Updated on Wednesday Nov. 4 at 11:00pm.
Researchers in the Department of Molecular Biology are investigating a protein thought to be associated with degenerative diseases like cancer and amyotrophic lateral sclerosis — commonly known as Lou Gehrig’s disease. The protein, named “fused in sarcoma,” is unique and noteworthy because during certain processes it loses its specific structure or shape and separates into liquid droplets, or granules, which then aggregate together. The research team’s most recent findings on this protein were published Oct. 15 in the journal Molecular Cell.
These aggregations, called inclusions, are significant because they are thought to disrupt RNA transcription — a process involved in the building of proteins — in certain cells, said Nicolas Fawzi, assistant professor of molecular pharmacology, physiology and biotechnology and one of the authors of the study. The researchers hypothesize that the disruption of RNA transcription in cells like neurons contributes to the onset of diseases like ALS and certain kinds of cancer such as leukemia.
Fawzi joined the University faculty in January 2013, at which point he also began studying the FUS protein. He said he became interested in the protein because of how little was known about its function and role in degenerative diseases.
“I think of it as kind of the opposite of HIV or cancer, where we know what the problem is and we just can’t fix it,” Fawzi said. “Here we don’t even know what the problem looks like.”

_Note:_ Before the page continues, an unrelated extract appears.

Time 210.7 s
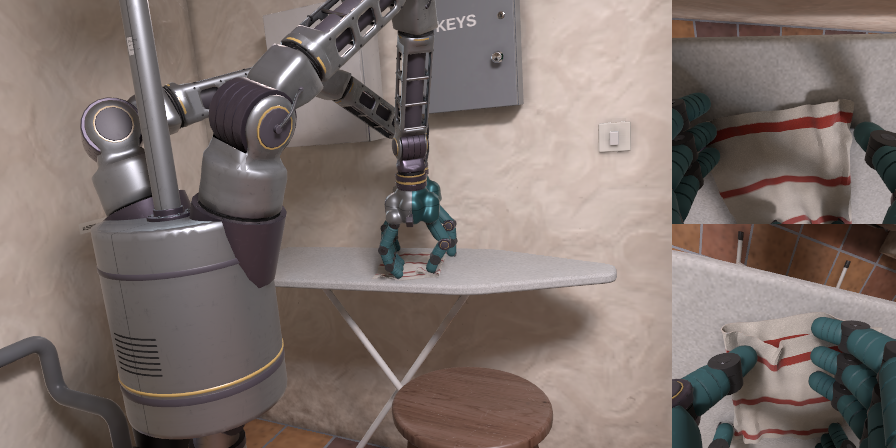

Advances in knowledge about the protein could one day contribute to new therapies for treating diseases like ALS, Fawzi said. Because the FUS protein serves other functions in the body, such as the regulation of RNA splicing, entirely shutting it off is not an option, Fawzi said. Researchers must instead find a way to deactivate aggregations while still allowing the protein to regulate other cellular functions.

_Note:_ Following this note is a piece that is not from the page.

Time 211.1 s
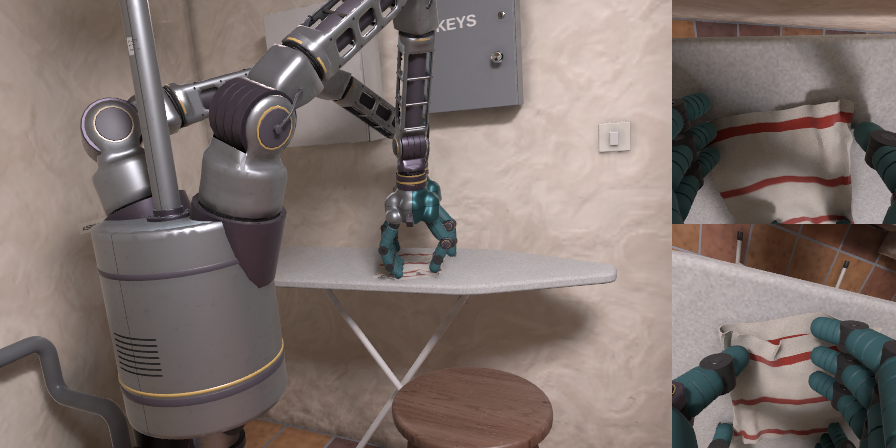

The researchers were not expecting FUS to have the “liquid” structure they discovered either, Fawzi said. “We didn’t expect to find that it had formed these granules — that was surprising.”

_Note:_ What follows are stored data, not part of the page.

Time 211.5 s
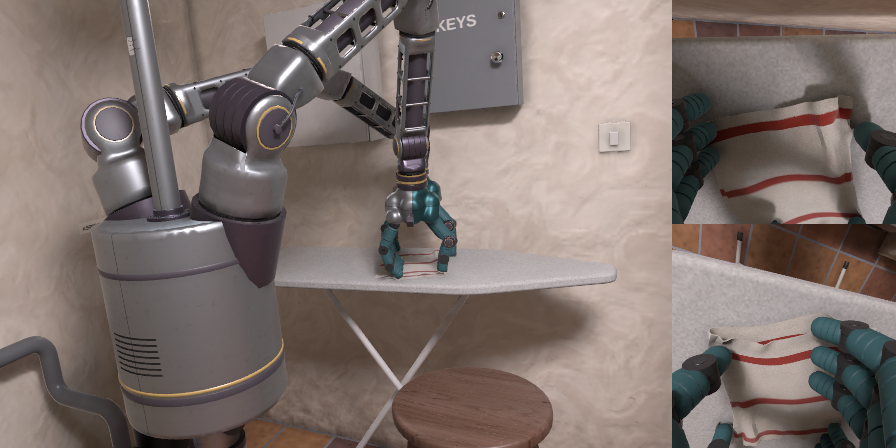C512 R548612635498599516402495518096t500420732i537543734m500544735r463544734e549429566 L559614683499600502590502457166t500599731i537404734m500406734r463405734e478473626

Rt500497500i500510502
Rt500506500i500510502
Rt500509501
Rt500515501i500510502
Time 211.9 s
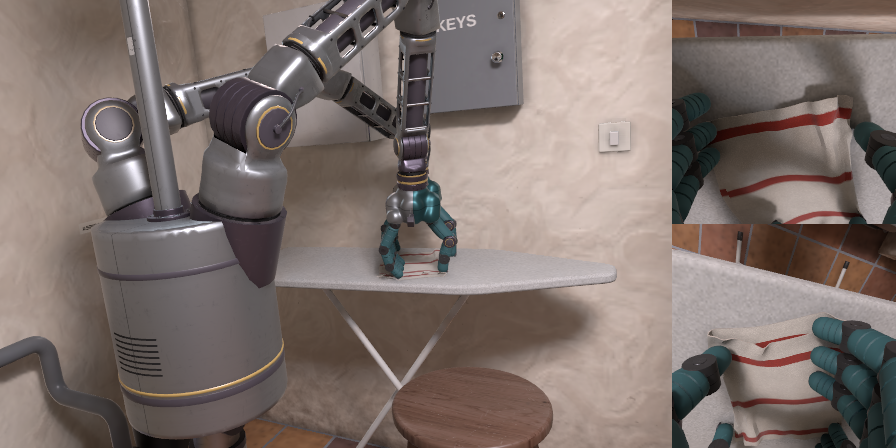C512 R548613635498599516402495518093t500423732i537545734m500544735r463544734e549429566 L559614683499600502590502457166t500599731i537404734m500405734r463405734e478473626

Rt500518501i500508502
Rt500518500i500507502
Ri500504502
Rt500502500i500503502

Because the protein is still not well understood, alternate hypotheses exist about its nature and function, Fawzi said, adding, “It’s still controversial.”
For example, some hypothesize that the granules formed by the protein aggregates form as a solid, while Fawzi’s lab views it as a liquid structure.
"It's a very interesting paper, and it has a lot of important implications for how processes work in the cell," said Cheng Kao, professor of molecular and cellular biology at Indiana University. "The strength of this paper is that they were able to examine the protein both by itself and then in its aggregate state."
Kao added that studies such as this one are important because they are trying to address questions about cellular functions that scientists have had for over 100 years.
One aspect that made this study notable was the high amount of graduate and undergraduate student research that went into the paper, Fawzi said. “That’s one advantage of Brown for me and why I came here — its really great students, especially undergraduate students,” he said. “They had a big impact on the success of the project.”
Abigail Janke ’16, a co-author of the study, has worked in the Fawzi lab since January and said her experience has been very positive.
“It’s an amazing lab for undergrads,” Janke said. “We all talk about how encouraging it is.”